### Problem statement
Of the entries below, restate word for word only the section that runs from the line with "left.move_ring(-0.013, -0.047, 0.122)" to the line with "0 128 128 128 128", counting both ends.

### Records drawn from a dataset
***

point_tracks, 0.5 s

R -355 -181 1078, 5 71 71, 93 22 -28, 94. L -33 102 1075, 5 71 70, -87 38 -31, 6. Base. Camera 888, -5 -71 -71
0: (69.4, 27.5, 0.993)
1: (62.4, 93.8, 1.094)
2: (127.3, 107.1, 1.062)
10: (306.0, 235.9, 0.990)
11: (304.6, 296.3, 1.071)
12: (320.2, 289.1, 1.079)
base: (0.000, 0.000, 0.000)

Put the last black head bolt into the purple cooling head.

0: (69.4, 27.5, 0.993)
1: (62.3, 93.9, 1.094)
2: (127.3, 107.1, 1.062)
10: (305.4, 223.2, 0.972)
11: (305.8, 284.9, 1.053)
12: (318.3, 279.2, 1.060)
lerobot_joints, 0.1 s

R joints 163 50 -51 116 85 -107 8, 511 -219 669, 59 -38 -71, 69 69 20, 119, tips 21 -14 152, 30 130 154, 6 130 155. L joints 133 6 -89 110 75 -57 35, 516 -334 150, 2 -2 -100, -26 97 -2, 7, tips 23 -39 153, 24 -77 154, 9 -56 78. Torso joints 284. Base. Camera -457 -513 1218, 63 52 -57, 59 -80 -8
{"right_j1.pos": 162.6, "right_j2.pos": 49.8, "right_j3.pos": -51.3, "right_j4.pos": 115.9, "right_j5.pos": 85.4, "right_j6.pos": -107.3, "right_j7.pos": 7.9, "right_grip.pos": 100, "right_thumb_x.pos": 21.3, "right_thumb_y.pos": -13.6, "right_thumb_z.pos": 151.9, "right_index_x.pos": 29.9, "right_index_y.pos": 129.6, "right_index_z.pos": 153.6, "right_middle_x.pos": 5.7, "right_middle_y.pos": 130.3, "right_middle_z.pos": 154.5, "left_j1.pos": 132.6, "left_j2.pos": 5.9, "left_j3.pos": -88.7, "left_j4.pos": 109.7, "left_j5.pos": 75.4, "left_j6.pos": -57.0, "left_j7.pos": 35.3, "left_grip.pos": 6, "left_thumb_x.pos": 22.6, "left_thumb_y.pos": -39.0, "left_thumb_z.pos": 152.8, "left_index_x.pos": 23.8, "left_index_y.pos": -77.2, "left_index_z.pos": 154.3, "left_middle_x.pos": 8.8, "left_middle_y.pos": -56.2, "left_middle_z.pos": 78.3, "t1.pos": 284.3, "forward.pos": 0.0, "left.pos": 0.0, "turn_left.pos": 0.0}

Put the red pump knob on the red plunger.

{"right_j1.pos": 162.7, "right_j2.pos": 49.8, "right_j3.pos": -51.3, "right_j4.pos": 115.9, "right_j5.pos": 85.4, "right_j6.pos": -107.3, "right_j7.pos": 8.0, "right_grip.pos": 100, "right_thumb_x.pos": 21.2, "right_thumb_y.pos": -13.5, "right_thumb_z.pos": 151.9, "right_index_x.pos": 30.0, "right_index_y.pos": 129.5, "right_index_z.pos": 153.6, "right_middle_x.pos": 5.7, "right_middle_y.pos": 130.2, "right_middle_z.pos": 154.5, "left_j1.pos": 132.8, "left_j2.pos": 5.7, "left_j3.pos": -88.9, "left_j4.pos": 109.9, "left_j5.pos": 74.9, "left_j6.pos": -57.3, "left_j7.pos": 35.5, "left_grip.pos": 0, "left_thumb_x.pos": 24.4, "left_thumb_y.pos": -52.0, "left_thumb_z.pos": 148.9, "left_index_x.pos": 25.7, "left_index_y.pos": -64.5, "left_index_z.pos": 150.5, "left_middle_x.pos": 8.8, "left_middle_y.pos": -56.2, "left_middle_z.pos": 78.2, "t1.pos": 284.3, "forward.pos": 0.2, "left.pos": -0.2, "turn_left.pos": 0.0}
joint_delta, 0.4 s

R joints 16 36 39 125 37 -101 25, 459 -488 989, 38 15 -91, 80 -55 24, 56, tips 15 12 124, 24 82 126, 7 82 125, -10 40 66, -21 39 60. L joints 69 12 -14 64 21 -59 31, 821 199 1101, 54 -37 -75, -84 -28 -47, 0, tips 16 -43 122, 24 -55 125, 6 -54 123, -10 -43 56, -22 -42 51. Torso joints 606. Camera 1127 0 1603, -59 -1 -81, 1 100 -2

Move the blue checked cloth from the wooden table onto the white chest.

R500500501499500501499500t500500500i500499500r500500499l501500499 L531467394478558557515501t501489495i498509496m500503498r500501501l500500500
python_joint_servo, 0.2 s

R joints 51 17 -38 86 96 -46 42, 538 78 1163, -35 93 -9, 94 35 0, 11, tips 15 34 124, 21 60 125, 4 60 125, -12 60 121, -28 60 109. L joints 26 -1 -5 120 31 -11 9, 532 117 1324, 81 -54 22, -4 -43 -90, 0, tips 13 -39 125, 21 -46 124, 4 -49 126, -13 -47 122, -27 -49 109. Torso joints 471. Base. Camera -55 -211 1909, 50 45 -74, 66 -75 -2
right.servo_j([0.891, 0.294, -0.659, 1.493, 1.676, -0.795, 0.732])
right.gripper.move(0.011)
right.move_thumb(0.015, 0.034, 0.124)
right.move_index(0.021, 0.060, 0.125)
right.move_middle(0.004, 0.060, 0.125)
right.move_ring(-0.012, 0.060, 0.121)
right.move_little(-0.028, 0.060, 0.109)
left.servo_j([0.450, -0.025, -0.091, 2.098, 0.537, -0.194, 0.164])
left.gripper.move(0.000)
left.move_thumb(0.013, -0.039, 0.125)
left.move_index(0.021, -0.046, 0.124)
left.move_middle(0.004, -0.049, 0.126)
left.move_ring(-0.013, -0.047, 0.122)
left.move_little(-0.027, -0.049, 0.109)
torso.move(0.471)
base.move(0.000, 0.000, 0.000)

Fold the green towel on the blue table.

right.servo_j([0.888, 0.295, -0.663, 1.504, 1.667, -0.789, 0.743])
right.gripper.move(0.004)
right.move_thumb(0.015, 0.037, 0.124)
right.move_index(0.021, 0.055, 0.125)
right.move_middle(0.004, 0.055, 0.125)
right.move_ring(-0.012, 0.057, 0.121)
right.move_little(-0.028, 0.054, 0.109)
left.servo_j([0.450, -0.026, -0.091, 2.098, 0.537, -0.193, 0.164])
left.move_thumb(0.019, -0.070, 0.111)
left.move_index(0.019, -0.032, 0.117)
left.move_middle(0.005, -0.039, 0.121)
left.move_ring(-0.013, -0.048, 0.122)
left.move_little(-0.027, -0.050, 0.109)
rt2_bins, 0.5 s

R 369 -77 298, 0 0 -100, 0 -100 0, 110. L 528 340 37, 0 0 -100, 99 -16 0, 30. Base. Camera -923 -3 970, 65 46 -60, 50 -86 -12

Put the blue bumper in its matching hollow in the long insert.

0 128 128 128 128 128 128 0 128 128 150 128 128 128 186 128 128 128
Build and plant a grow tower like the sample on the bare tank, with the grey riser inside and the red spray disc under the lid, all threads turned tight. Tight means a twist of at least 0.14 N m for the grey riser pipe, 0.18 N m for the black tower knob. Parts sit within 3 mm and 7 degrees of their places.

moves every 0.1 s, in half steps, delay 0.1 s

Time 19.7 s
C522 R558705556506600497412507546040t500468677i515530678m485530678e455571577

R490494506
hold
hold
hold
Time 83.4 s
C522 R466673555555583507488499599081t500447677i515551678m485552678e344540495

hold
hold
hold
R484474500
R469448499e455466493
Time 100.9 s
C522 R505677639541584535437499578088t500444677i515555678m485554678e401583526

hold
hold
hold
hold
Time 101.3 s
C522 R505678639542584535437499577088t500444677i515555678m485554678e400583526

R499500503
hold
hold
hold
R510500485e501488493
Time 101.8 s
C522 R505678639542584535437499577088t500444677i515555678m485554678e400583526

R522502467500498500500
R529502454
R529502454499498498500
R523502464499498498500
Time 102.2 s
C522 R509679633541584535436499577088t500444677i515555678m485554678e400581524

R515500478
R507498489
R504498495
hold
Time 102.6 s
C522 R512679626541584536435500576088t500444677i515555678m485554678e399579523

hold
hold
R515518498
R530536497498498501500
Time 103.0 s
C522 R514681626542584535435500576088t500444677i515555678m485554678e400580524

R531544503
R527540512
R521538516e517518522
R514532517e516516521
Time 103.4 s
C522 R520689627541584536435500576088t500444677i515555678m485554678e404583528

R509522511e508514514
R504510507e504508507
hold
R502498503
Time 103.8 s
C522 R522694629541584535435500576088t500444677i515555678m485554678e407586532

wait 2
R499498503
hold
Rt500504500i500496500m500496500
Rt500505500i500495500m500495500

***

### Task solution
left.move_ring(-0.013, -0.047, 0.122)
left.move_little(-0.027, -0.049, 0.109)
torso.move(0.471)
base.move(0.000, 0.000, 0.000)

Fold the green towel on the blue table.

right.servo_j([0.888, 0.295, -0.663, 1.504, 1.667, -0.789, 0.743])
right.gripper.move(0.004)
right.move_thumb(0.015, 0.037, 0.124)
right.move_index(0.021, 0.055, 0.125)
right.move_middle(0.004, 0.055, 0.125)
right.move_ring(-0.012, 0.057, 0.121)
right.move_little(-0.028, 0.054, 0.109)
left.servo_j([0.450, -0.026, -0.091, 2.098, 0.537, -0.193, 0.164])
left.move_thumb(0.019, -0.070, 0.111)
left.move_index(0.019, -0.032, 0.117)
left.move_middle(0.005, -0.039, 0.121)
left.move_ring(-0.013, -0.048, 0.122)
left.move_little(-0.027, -0.050, 0.109)
rt2_bins, 0.5 s

R 369 -77 298, 0 0 -100, 0 -100 0, 110. L 528 340 37, 0 0 -100, 99 -16 0, 30. Base. Camera -923 -3 970, 65 46 -60, 50 -86 -12

Put the blue bumper in its matching hollow in the long insert.

0 128 128 128 128 128 128 0 128 128 150 128 128 128 186 128 128 128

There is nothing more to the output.